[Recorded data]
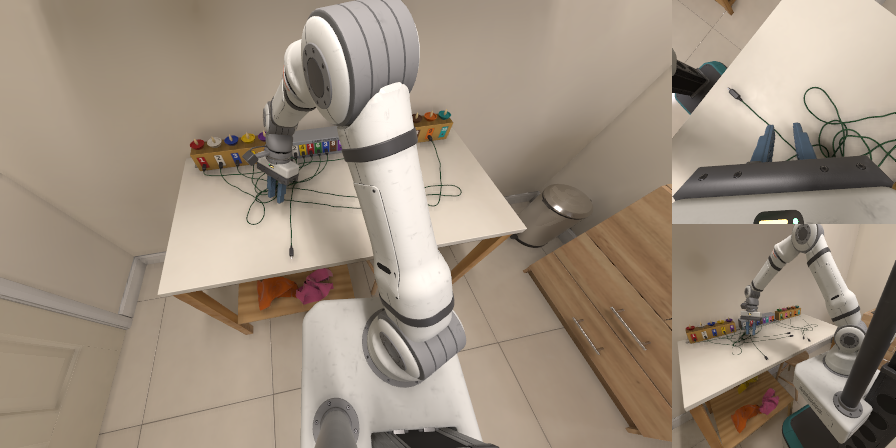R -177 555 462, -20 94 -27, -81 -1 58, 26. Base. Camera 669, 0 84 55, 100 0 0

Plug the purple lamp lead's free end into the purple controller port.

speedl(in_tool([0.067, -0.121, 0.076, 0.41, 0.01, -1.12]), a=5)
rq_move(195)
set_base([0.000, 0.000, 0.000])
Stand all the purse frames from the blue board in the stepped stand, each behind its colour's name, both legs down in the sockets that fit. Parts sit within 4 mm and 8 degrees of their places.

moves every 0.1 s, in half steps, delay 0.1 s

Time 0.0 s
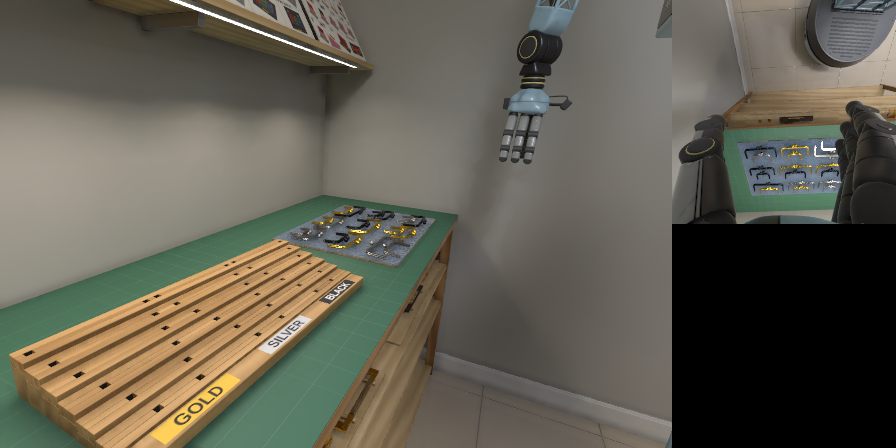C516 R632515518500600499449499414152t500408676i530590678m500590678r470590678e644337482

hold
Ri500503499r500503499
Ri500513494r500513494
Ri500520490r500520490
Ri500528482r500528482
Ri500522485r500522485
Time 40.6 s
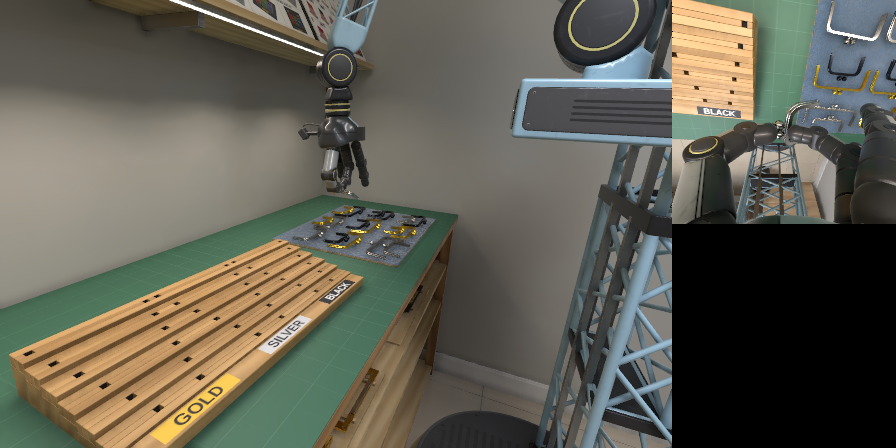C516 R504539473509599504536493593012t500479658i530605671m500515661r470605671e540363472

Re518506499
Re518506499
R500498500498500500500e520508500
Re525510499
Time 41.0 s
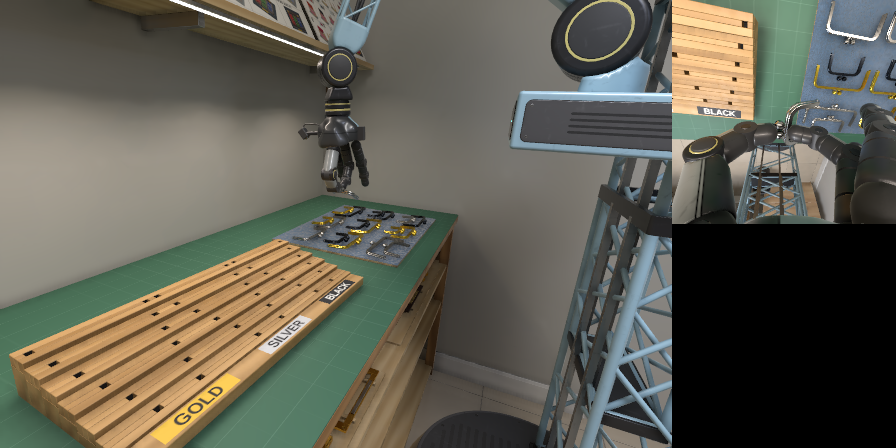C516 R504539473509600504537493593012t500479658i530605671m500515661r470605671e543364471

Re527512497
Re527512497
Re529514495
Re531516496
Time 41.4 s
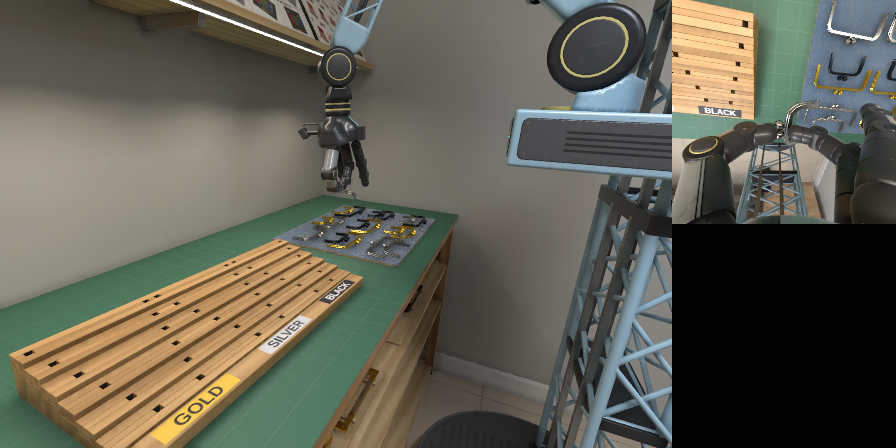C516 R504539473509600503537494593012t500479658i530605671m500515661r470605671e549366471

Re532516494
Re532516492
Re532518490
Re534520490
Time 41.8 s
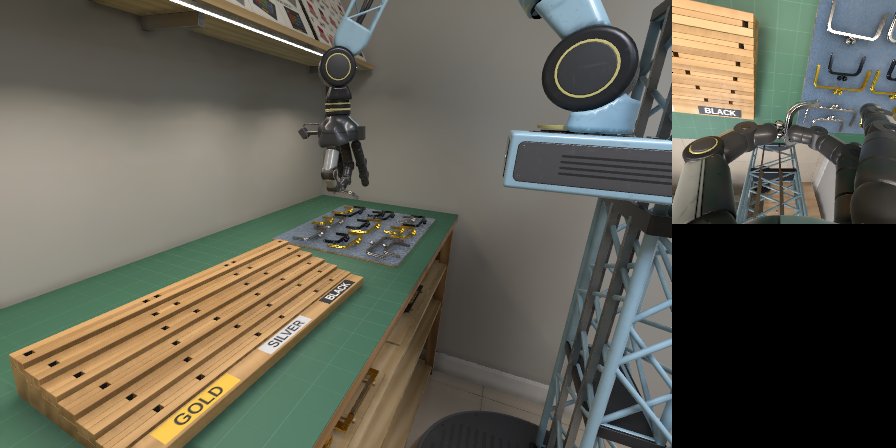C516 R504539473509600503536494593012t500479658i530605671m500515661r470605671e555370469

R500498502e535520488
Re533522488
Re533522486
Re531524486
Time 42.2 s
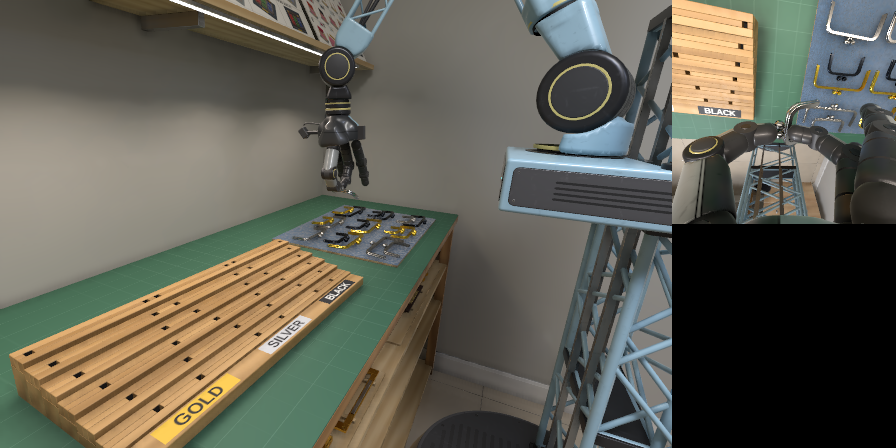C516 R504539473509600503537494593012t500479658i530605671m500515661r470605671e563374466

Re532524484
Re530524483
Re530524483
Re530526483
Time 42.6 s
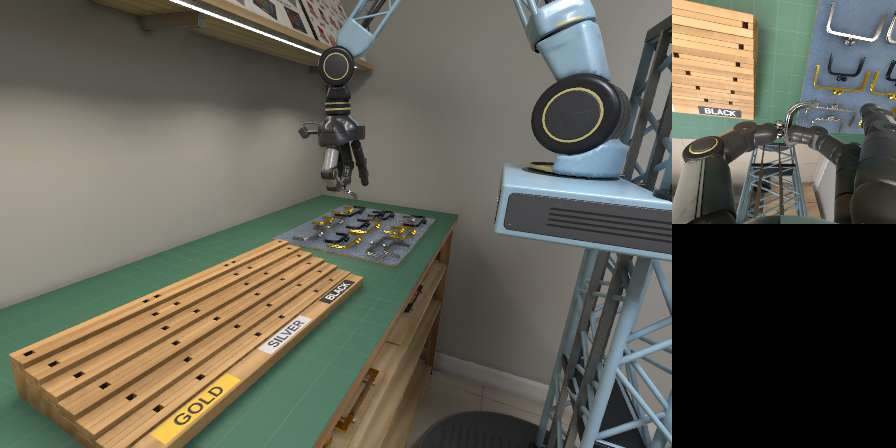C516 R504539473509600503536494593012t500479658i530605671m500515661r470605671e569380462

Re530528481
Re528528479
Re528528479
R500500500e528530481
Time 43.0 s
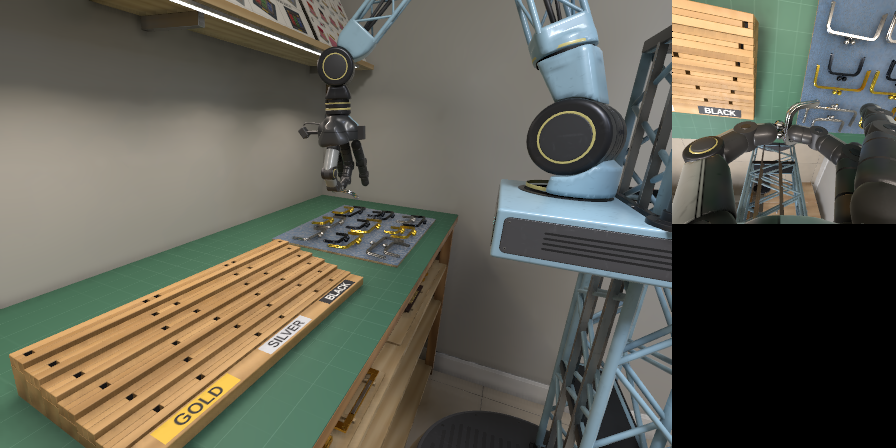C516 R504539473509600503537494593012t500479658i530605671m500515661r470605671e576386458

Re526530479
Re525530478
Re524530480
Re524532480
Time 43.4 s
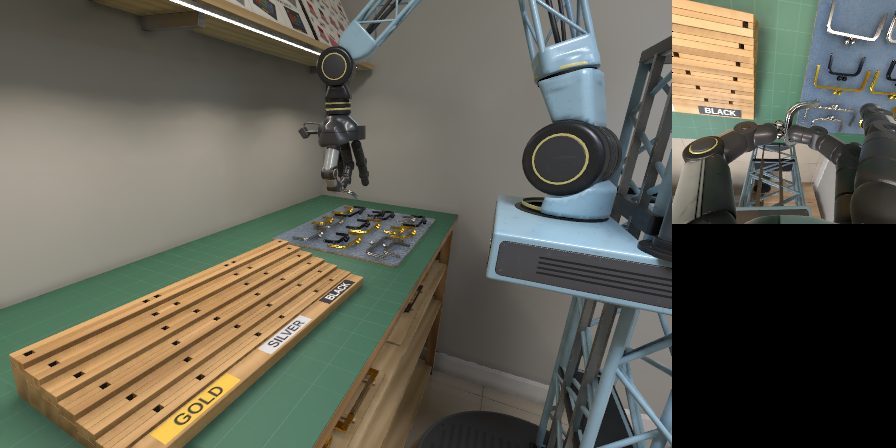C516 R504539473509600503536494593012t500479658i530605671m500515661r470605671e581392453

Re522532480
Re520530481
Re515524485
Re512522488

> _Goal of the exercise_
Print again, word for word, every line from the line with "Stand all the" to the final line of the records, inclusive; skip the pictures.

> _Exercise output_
Stand all the purse frames from the blue board in the stepped stand, each behind its colour's name, both legs down in the sockets that fit. Parts sit within 4 mm and 8 degrees of their places.

moves every 0.1 s, in half steps, delay 0.1 s

Time 0.0 s
C516 R632515518500600499449499414152t500408676i530590678m500590678r470590678e644337482

hold
Ri500503499r500503499
Ri500513494r500513494
Ri500520490r500520490
Ri500528482r500528482
Ri500522485r500522485
Time 40.6 s
C516 R504539473509599504536493593012t500479658i530605671m500515661r470605671e540363472

Re518506499
Re518506499
R500498500498500500500e520508500
Re525510499
Time 41.0 s
C516 R504539473509600504537493593012t500479658i530605671m500515661r470605671e543364471

Re527512497
Re527512497
Re529514495
Re531516496
Time 41.4 s
C516 R504539473509600503537494593012t500479658i530605671m500515661r470605671e549366471

Re532516494
Re532516492
Re532518490
Re534520490
Time 41.8 s
C516 R504539473509600503536494593012t500479658i530605671m500515661r470605671e555370469

R500498502e535520488
Re533522488
Re533522486
Re531524486
Time 42.2 s
C516 R504539473509600503537494593012t500479658i530605671m500515661r470605671e563374466

Re532524484
Re530524483
Re530524483
Re530526483
Time 42.6 s
C516 R504539473509600503536494593012t500479658i530605671m500515661r470605671e569380462

Re530528481
Re528528479
Re528528479
R500500500e528530481
Time 43.0 s
C516 R504539473509600503537494593012t500479658i530605671m500515661r470605671e576386458

Re526530479
Re525530478
Re524530480
Re524532480
Time 43.4 s
C516 R504539473509600503536494593012t500479658i530605671m500515661r470605671e581392453

Re522532480
Re520530481
Re515524485
Re512522488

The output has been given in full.